THEILHEIM

Standpunkt: Zweiter Schritt vor dem ersten

Zusammen kann man an Fördergelder kommen, an die eine Kommune allein schlecht kommt: Gelder aus den noch immer relativ gut gefüllten Fördertöpfen der EU. Das haben die Gemeinden rund um das Gelände der Landesgartenschau 2018 am Hubland in Würzburg erkannt. Das erste und derzeit einzige Projekt, das Theilheim und Randersacker sich bisher aus den gesammelten Ideen hierfür ausgesucht haben, ist der beide Orte verbindende Radweg. Nur ein Projekt, aber ein wichtiges - für die Bürger der beiden Kommunen und alle die den Lückenschluss im Radwegenetz vermissen. In den vergangenen Sitzungen hat der Gemeinderat Theilheim bereits erste Beschlüsse gefasst. Das zeigt, dass man es wohl ernst meint mit dem Radweg.
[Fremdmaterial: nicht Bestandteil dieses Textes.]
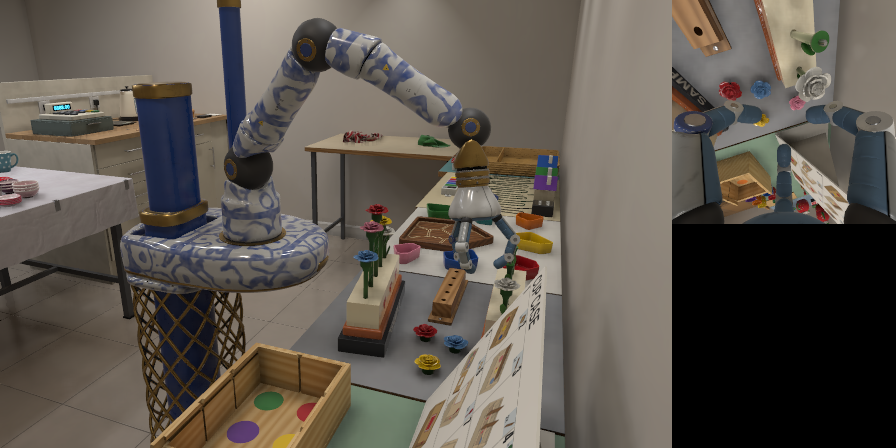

Wie ernst allerdings soll man einen Beschluss nehmen, der den zweiten Schritt geht, bevor der erste gemacht ist? Der ein Stück der Trasse endgültig auf ein Flurstück festlegt, bevor überhaupt geklärt ist, wie der gesamte Weg grundsätzlich möglich und machbar ist?

Sinnvoller wäre es gewesen, da hat die Bürgerinitiative Pro Radweg völlig recht, möglichst schnell konkrete Schritte für eine gemeinsame, förderfähige Planung in die Wege zu leiten. Alles andere ist zielloser Aktionismus oder der Versuch, Fakten zu schaffen, bevor man miteinander redet. Beides schadet eher als es nützt.